Github

Fall 2025
Python Package
Data Wrangling
Data Pipeline Tooling


mergeprep is a Python package designed to make row-wise merging of messy tables reliable and repeatable, built on top of pandas library. It handles common real-world problems that cause merges to break or produce incorrect results, such as inconsistent table layouts, mismatched column names, different value formats, and unclear join keys.

The package provides utilities to prepare tables into merge-ready structures, measure similarity between tables and columns, and automatically suggest likely merge keys based on patterns in the data. It also includes diagnostic tools that explain why a merge succeeded or failed, highlighting issues like low key uniqueness, key mismatches, duplicates, or unexpected row expansion, so you can fix problems quickly and merge with confidence.

*mergeprep was created with cookiecutter and the py-pkgs-cookiecutter template.

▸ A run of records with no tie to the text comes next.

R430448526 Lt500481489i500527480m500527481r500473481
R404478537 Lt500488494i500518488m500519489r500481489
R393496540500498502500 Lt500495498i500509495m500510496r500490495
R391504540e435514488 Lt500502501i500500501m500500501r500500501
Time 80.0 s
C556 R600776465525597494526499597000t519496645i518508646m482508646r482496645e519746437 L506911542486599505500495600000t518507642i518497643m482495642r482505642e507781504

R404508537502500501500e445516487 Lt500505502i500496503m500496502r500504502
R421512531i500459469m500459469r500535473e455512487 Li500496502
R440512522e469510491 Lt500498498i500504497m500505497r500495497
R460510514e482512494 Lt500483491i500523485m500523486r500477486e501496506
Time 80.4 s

Details are available in above github page.

Functions

5 functions in the package:


1. calc_match_rate()

Compares every column pair between two tables and quantifies how much their values overlap to identify likely merge keys.


2. convert_style()

Standardizes values from two columns into a common format so that differently written but equivalent entries can be merged reliably.


3. similarity_mapping()

Analyzes two columns to find and rank similar values, producing a mapping that aligns mismatched labels across tables.


4. merge_with_mapping()

Merges two tables using a shared canonical key derived from optional value mappings, while preserving the original merge context.


5. diagnose_merge()

Summarizes a merge by reporting match rates, row counts, and value conversions to explain why the merge succeeded or failed.